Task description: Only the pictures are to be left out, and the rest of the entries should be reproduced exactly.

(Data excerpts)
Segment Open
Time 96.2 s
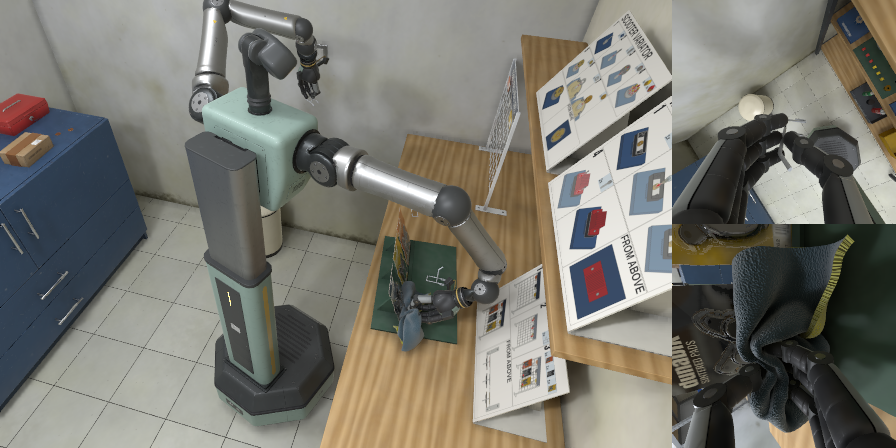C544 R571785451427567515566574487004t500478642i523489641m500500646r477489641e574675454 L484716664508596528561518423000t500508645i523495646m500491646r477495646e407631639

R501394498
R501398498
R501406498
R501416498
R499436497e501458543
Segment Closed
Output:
Time 96.2 s
C544 R571785451427567515566574487004t500478642i523489641m500500646r477489641e574675454 L484716664508596528561518423000t500508645i523495646m500491646r477495646e407631639

R501394498
R501398498
R501406498
R501416498
R499436497e501458543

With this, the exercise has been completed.